CULTURE

Celebrating opera from its visual art perspective

On the second floor of the Teloglion Foundation of Art in the northern Greek city of Thessaloniki, soprano Antigone Sgourda recently viewed a series of embroidered costumes designed by Yannis Metzikof for an Athens Concert Hall production of “Macbeth” in 1997.

The acclaimed soprano seemed equally enchanted by the exquisite details in the work of costume designer Claire Bracewell, which included a long orange dress from a 2013 production of “Il Trovatore” at the Herod Atticus Theater in Athens, as well as the craftsmanship in the dresses designed by Antonis Fokas for the same opera in a 1958 production at the Olympia Theater, the masterful sketches created by Nikos Petropoulos in 2009 and costumes designed by Giorgos Patsas for an Athens Festival production of “Rigoletto” in 2000.

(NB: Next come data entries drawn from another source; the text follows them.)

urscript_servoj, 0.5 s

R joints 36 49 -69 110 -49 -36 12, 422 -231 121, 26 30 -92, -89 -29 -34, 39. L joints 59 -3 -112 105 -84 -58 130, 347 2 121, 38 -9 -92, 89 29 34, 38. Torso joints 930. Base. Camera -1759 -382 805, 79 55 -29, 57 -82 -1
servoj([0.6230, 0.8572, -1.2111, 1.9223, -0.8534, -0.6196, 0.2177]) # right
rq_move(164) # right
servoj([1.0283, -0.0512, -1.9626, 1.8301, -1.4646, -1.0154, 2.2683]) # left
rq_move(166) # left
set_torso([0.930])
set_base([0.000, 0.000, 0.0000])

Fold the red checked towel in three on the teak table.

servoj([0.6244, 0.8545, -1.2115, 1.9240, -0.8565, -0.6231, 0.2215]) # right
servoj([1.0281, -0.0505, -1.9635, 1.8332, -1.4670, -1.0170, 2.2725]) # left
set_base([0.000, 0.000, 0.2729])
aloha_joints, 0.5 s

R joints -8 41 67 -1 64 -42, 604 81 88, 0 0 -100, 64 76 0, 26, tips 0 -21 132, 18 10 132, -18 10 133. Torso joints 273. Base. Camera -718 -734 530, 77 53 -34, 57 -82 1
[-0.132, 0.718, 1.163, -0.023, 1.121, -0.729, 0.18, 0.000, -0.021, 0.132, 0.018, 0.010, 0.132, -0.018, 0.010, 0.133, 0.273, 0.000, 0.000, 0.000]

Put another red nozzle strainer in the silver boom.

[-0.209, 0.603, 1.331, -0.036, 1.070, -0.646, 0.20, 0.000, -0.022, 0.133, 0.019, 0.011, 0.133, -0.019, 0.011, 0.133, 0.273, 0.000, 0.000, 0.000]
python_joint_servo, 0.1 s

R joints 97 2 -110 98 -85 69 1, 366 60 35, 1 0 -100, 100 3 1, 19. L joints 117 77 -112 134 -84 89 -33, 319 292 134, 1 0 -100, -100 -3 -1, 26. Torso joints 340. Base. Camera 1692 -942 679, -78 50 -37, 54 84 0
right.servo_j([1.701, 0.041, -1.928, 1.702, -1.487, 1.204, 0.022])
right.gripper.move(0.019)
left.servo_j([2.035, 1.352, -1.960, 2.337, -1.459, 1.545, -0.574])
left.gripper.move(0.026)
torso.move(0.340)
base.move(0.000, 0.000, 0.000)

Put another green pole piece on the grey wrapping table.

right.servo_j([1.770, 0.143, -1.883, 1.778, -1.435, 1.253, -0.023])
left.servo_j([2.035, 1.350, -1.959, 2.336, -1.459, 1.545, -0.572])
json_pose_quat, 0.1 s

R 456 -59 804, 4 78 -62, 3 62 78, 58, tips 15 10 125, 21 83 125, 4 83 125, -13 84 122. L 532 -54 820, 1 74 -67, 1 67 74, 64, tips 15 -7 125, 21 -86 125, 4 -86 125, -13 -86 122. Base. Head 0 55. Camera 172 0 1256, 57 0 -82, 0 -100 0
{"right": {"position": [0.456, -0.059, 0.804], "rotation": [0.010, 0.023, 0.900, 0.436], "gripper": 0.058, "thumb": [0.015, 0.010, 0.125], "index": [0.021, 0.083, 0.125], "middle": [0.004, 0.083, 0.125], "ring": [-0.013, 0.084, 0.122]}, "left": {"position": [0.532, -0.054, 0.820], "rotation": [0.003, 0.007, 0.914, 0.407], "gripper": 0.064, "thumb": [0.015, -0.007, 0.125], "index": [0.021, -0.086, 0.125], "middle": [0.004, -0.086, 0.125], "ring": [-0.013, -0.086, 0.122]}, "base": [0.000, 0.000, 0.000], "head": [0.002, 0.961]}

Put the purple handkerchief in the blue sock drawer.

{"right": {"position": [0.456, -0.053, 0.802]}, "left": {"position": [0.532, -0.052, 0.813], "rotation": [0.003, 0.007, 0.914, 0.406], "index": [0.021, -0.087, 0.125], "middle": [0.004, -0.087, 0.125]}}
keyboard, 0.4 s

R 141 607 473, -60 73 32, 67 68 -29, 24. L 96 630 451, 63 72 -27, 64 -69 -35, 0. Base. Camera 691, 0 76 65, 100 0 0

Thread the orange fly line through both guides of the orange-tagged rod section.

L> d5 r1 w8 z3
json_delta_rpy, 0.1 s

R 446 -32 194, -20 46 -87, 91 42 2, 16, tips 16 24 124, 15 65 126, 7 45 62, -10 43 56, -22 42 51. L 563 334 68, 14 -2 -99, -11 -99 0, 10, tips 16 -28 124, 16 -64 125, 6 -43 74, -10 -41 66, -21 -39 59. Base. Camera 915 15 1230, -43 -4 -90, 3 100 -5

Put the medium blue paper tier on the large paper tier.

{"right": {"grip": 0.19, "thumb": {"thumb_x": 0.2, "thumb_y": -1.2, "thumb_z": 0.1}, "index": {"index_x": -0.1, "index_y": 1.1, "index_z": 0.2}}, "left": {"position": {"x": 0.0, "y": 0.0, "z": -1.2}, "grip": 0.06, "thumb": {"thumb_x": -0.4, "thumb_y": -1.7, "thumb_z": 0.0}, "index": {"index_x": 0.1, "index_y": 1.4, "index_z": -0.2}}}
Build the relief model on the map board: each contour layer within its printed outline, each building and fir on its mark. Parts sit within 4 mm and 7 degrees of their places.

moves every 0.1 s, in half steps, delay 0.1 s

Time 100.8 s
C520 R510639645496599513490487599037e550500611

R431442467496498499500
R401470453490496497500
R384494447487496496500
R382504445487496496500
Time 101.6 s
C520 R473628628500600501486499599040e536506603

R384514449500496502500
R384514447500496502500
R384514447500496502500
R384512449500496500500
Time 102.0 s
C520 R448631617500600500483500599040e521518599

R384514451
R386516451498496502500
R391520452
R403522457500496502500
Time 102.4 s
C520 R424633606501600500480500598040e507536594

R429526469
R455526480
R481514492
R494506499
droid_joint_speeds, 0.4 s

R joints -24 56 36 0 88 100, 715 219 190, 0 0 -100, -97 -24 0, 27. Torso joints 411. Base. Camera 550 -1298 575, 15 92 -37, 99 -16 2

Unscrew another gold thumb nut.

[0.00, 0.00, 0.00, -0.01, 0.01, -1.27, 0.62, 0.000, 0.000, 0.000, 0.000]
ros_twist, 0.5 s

During her visit to the Teloglion, Sgourda also recalled going on stage in Thessaloniki during the 80s in productions of “Fidelio,” “Tosca” and “Don Giovanni” and the costumes she wore to interpret dozens of roles in landmark theaters around the world. There was also talk of a wig that caught fire from a candle as she appeared in “La Forza del Destino” at the Vienna Opera.

Walking past the display cases of “Wagner-Verdi: 200 Years,” an exhibition exploring the world of opera and celebrating the double bicentennial of the births of two of its most celebrated composers, Germany’s Richard Wagner and Italy’s Giuseppe Verdi, the 77-year-old Greek soloist had plenty to remember.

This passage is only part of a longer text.